In the range of 1 to 27, we have the following possible remainders:
- Remainder 0: 4, 8, 12, 16, 20, 24
- Remainder 1: 1, 5, 9, 13, 17, 21, 25
- Remainder 2: 2, 6, 10, 14, 18, 22, 26
- Remainder 3: 3, 7, 11, 15, 19, 23, 27

The worst-case scenario would be drawing numbers one by one without any repetition until we have drawn one number from each of the four possible remainders.

In this scenario, we would need to draw a minimum of:
- 1 number with remainder 0
- 1 number with remainder 1
- 1 number with remainder 2
- 1 number with remainder 3

Thus, we need a minimum of 4 numbers to ensure that there are two numbers whose difference is divisible by 4.

To determine the minimum number of integers that need to be drawn to ensure there are two numbers whose difference is divisible by 4, we can analyze the worst-case scenario.

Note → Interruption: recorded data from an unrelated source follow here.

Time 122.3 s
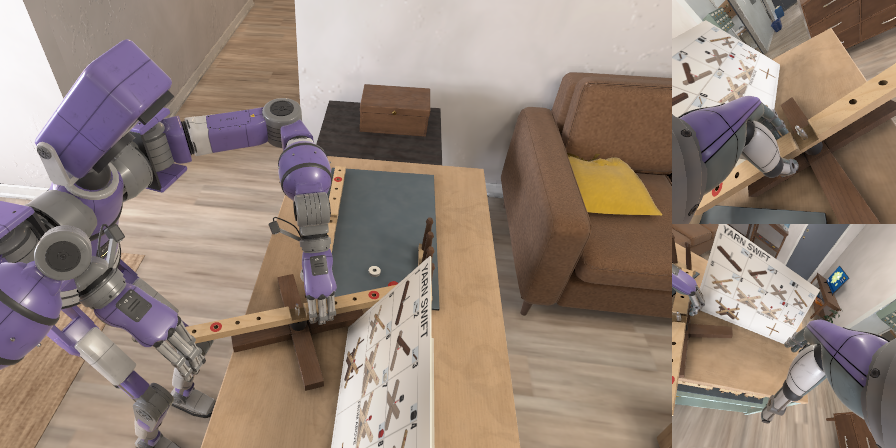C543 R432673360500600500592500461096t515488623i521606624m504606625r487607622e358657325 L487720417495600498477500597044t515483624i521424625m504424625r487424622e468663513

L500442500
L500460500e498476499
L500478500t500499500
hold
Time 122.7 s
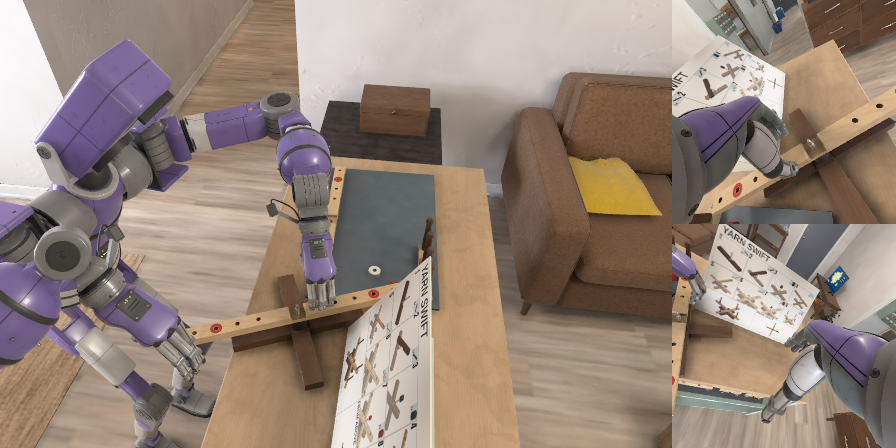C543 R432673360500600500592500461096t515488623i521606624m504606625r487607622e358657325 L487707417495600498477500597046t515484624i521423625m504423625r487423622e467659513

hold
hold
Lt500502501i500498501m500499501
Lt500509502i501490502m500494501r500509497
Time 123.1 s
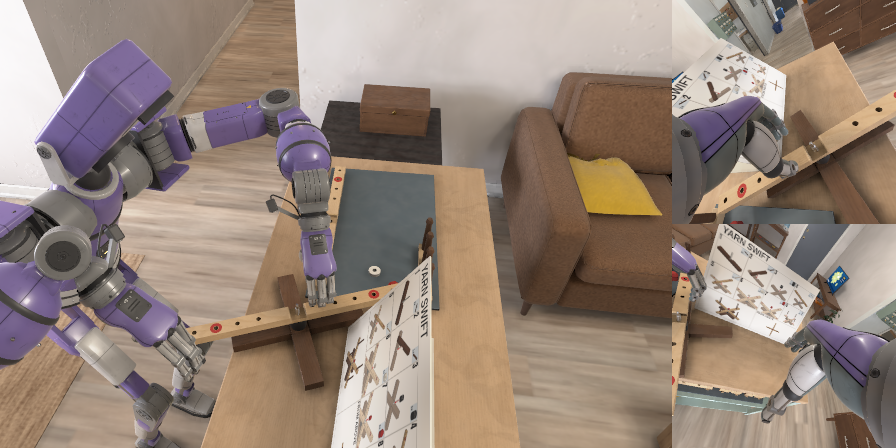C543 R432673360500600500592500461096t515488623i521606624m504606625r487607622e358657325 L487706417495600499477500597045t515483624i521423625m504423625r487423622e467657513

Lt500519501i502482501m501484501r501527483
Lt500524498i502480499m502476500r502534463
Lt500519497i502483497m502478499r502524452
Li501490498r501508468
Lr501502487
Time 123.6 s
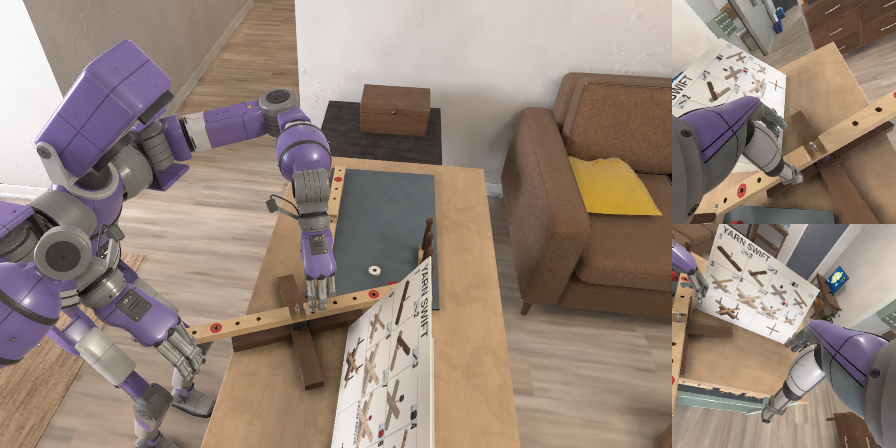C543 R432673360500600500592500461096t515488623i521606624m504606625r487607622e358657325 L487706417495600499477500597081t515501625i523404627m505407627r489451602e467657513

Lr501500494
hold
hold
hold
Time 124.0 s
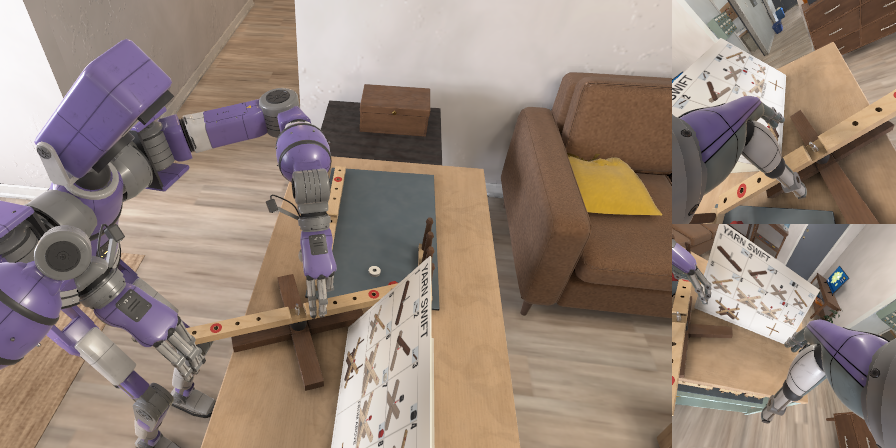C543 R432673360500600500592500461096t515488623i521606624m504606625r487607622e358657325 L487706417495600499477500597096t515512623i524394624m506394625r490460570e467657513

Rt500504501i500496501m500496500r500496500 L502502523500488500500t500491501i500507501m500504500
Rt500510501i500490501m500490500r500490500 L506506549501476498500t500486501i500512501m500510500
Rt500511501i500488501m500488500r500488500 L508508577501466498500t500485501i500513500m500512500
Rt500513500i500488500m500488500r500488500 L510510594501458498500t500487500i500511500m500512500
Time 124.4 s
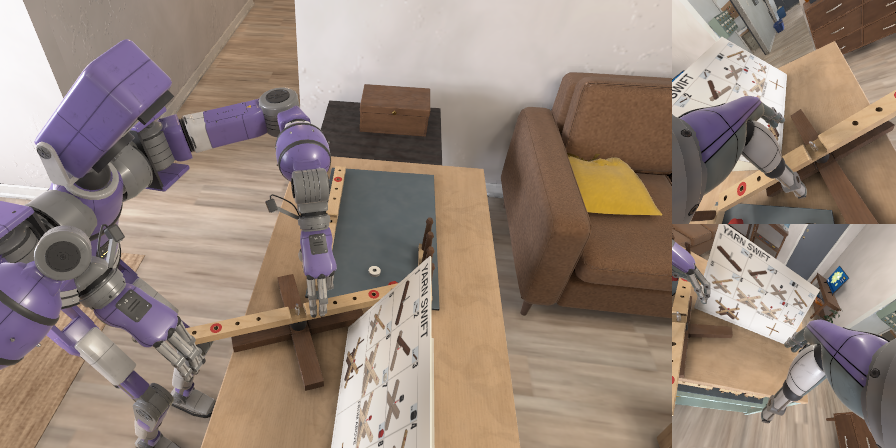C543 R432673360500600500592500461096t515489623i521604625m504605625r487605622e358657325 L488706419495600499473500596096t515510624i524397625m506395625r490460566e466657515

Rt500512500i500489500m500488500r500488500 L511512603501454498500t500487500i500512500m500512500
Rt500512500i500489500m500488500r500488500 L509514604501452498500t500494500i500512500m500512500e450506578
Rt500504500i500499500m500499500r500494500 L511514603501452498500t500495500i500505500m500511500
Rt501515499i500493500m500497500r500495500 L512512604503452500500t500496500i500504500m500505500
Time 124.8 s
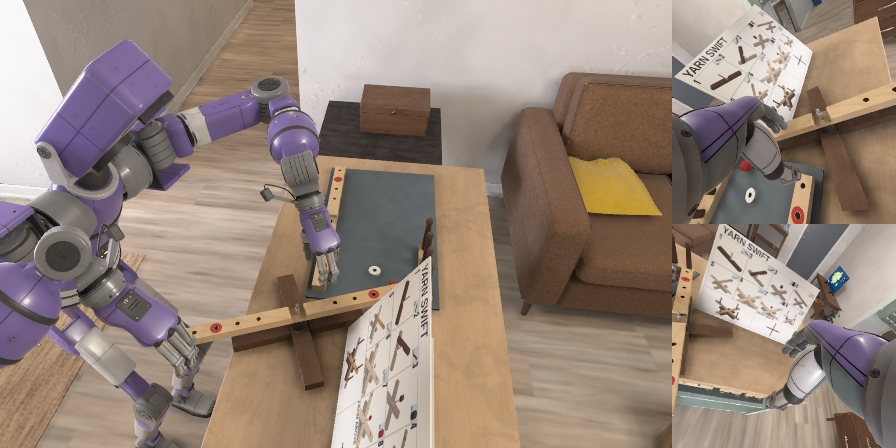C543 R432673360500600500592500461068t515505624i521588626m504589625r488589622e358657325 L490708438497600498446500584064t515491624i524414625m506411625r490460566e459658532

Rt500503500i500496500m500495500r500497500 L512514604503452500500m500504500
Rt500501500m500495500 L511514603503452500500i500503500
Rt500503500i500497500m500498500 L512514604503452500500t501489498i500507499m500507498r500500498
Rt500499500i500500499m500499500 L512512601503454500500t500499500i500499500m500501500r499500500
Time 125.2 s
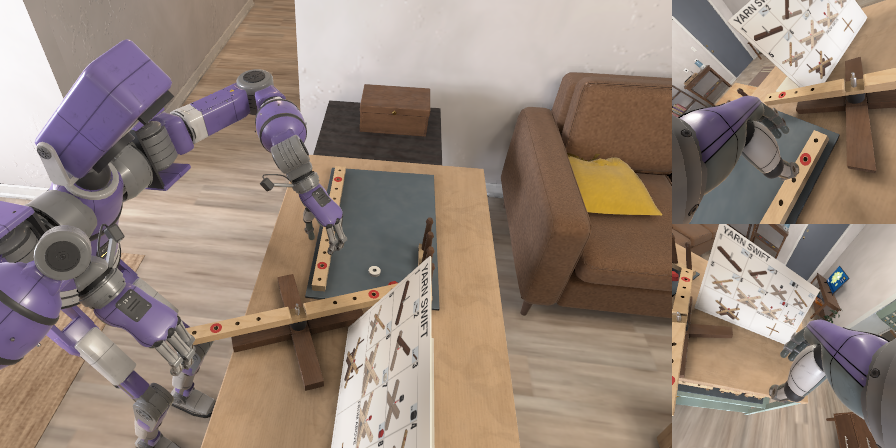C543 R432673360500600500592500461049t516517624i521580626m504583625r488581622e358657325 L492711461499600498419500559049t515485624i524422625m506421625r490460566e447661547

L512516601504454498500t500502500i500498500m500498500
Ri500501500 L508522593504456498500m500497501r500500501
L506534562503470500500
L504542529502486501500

First, let's consider the remainders of the numbers between 1 and 27 when divided by 4:

Numbers: 1 2 3 4 5 6 7 8 9 10 11 12 13 14 15 16 17 18 19 20 21 22 23 24 25 26 27
Remainders: 1 2 3 0 1 2 3 0 1 2 3 0 1 2 3 0 1 2 3 0 1 2 3 0 1 2 3

As you can see, there are four different remainder values: 0, 1, 2, and 3. If we draw five integers, based on the pigeonhole principle, at least two of them must have the same remainder when divided by 4.

For example, if we pick the numbers 5, 9, 14, 18, and 23:

Numbers: 5 9 14 18 23
Remainders: 1 1 2 2 3

Among those numbers, 9 and 23 have the same remainder (1) when divided by 4. Thus, their difference (23 - 9 = 14) is divisible by 4.

Therefore, at least five numbers need to be drawn to ensure that there are two numbers whose difference is divisible by 4.